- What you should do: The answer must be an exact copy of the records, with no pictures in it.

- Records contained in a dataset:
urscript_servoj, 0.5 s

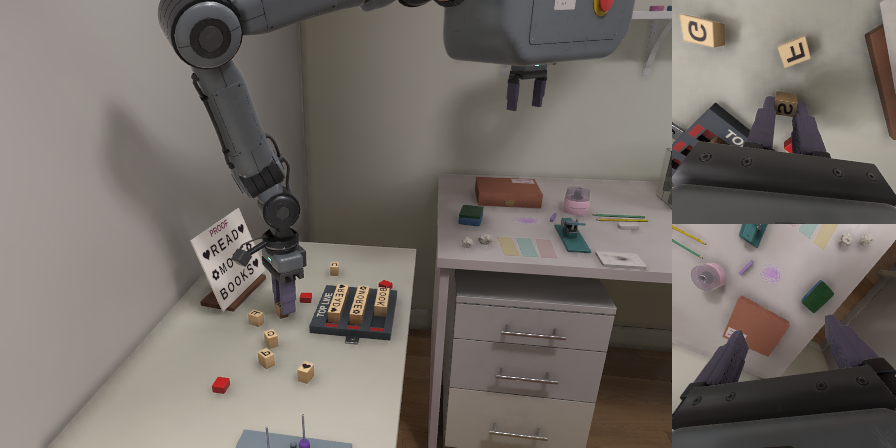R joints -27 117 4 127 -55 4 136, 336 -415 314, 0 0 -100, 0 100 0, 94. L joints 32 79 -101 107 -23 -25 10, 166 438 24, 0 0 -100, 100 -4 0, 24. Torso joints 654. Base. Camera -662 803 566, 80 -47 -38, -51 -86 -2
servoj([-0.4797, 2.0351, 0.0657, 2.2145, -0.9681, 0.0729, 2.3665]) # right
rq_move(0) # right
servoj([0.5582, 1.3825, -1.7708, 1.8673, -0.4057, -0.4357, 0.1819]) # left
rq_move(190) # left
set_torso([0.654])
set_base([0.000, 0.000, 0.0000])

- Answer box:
urscript_servoj, 0.5 s

R joints -27 117 4 127 -55 4 136, 336 -415 314, 0 0 -100, 0 100 0, 94. L joints 32 79 -101 107 -23 -25 10, 166 438 24, 0 0 -100, 100 -4 0, 24. Torso joints 654. Base. Camera -662 803 566, 80 -47 -38, -51 -86 -2
servoj([-0.4797, 2.0351, 0.0657, 2.2145, -0.9681, 0.0729, 2.3665]) # right
rq_move(0) # right
servoj([0.5582, 1.3825, -1.7708, 1.8673, -0.4057, -0.4357, 0.1819]) # left
rq_move(190) # left
set_torso([0.654])
set_base([0.000, 0.000, 0.0000])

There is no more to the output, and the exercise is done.